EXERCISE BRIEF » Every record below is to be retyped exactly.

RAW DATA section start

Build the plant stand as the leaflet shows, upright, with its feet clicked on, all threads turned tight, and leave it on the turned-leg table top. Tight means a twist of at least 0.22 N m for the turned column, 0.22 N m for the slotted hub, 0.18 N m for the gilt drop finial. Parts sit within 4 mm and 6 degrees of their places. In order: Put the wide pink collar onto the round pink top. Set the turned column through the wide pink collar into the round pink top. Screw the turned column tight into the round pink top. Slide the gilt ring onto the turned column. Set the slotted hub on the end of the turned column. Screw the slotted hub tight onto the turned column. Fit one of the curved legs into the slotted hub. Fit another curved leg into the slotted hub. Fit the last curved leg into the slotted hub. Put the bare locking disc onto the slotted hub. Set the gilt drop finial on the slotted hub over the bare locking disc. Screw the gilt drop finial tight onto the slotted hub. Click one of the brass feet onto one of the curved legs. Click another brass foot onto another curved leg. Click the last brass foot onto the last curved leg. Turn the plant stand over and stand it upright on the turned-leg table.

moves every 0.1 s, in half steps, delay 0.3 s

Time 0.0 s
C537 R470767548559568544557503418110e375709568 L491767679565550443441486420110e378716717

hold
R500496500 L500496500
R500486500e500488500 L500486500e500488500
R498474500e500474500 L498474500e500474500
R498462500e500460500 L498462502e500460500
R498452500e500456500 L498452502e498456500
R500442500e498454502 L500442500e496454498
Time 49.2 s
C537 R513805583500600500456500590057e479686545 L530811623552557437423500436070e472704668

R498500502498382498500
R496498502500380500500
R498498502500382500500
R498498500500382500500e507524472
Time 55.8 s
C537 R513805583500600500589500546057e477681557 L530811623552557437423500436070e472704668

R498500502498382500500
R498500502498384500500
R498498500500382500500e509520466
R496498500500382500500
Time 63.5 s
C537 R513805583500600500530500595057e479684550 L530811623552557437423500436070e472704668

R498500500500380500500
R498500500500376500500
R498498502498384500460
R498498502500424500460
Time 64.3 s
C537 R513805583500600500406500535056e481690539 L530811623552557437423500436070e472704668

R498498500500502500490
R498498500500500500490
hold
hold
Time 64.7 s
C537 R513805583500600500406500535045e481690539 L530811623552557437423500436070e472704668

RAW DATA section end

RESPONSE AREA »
Build the plant stand as the leaflet shows, upright, with its feet clicked on, all threads turned tight, and leave it on the turned-leg table top. Tight means a twist of at least 0.22 N m for the turned column, 0.22 N m for the slotted hub, 0.18 N m for the gilt drop finial. Parts sit within 4 mm and 6 degrees of their places. In order: Put the wide pink collar onto the round pink top. Set the turned column through the wide pink collar into the round pink top. Screw the turned column tight into the round pink top. Slide the gilt ring onto the turned column. Set the slotted hub on the end of the turned column. Screw the slotted hub tight onto the turned column. Fit one of the curved legs into the slotted hub. Fit another curved leg into the slotted hub. Fit the last curved leg into the slotted hub. Put the bare locking disc onto the slotted hub. Set the gilt drop finial on the slotted hub over the bare locking disc. Screw the gilt drop finial tight onto the slotted hub. Click one of the brass feet onto one of the curved legs. Click another brass foot onto another curved leg. Click the last brass foot onto the last curved leg. Turn the plant stand over and stand it upright on the turned-leg table.

moves every 0.1 s, in half steps, delay 0.3 s

Time 0.0 s
C537 R470767548559568544557503418110e375709568 L491767679565550443441486420110e378716717

hold
R500496500 L500496500
R500486500e500488500 L500486500e500488500
R498474500e500474500 L498474500e500474500
R498462500e500460500 L498462502e500460500
R498452500e500456500 L498452502e498456500
R500442500e498454502 L500442500e496454498
Time 49.2 s
C537 R513805583500600500456500590057e479686545 L530811623552557437423500436070e472704668

R498500502498382498500
R496498502500380500500
R498498502500382500500
R498498500500382500500e507524472
Time 55.8 s
C537 R513805583500600500589500546057e477681557 L530811623552557437423500436070e472704668

R498500502498382500500
R498500502498384500500
R498498500500382500500e509520466
R496498500500382500500
Time 63.5 s
C537 R513805583500600500530500595057e479684550 L530811623552557437423500436070e472704668

R498500500500380500500
R498500500500376500500
R498498502498384500460
R498498502500424500460
Time 64.3 s
C537 R513805583500600500406500535056e481690539 L530811623552557437423500436070e472704668

R498498500500502500490
R498498500500500500490
hold
hold
Time 64.7 s
C537 R513805583500600500406500535045e481690539 L530811623552557437423500436070e472704668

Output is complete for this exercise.